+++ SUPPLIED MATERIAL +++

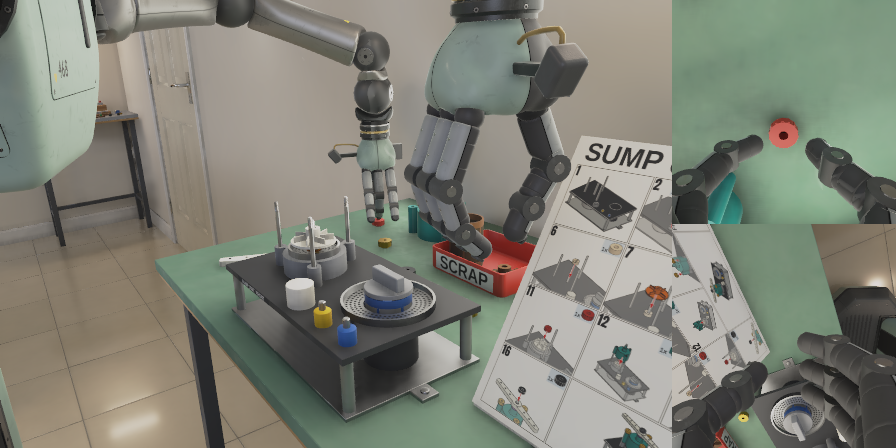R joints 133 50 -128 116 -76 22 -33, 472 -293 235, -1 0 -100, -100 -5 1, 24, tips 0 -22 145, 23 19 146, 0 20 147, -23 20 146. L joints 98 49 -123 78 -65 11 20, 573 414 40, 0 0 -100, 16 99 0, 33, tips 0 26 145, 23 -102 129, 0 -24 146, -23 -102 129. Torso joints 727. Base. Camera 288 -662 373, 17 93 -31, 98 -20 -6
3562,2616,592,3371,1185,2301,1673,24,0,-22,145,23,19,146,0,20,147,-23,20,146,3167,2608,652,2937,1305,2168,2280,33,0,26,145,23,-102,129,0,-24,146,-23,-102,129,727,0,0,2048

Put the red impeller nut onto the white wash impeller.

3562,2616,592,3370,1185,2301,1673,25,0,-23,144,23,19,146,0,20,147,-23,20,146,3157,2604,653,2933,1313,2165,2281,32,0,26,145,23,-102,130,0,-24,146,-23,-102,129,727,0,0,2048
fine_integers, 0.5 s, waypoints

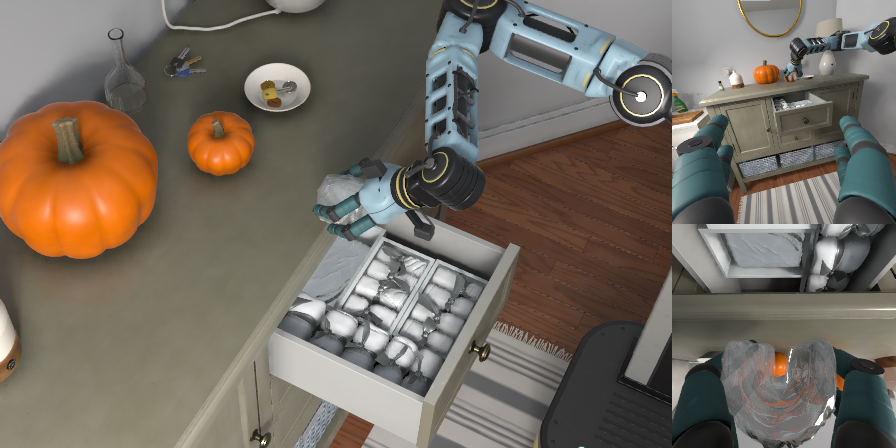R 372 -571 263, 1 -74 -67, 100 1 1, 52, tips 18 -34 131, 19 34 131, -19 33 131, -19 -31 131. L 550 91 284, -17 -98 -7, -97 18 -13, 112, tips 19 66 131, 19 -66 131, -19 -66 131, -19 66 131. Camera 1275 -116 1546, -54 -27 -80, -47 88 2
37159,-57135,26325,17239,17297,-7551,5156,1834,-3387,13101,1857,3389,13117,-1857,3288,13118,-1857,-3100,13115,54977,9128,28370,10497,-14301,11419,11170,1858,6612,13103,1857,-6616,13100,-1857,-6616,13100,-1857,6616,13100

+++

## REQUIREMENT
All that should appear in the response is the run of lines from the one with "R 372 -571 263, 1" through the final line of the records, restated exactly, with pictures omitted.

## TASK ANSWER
R 372 -571 263, 1 -74 -67, 100 1 1, 52, tips 18 -34 131, 19 34 131, -19 33 131, -19 -31 131. L 550 91 284, -17 -98 -7, -97 18 -13, 112, tips 19 66 131, 19 -66 131, -19 -66 131, -19 66 131. Camera 1275 -116 1546, -54 -27 -80, -47 88 2
37159,-57135,26325,17239,17297,-7551,5156,1834,-3387,13101,1857,3389,13117,-1857,3288,13118,-1857,-3100,13115,54977,9128,28370,10497,-14301,11419,11170,1858,6612,13103,1857,-6616,13100,-1857,-6616,13100,-1857,6616,13100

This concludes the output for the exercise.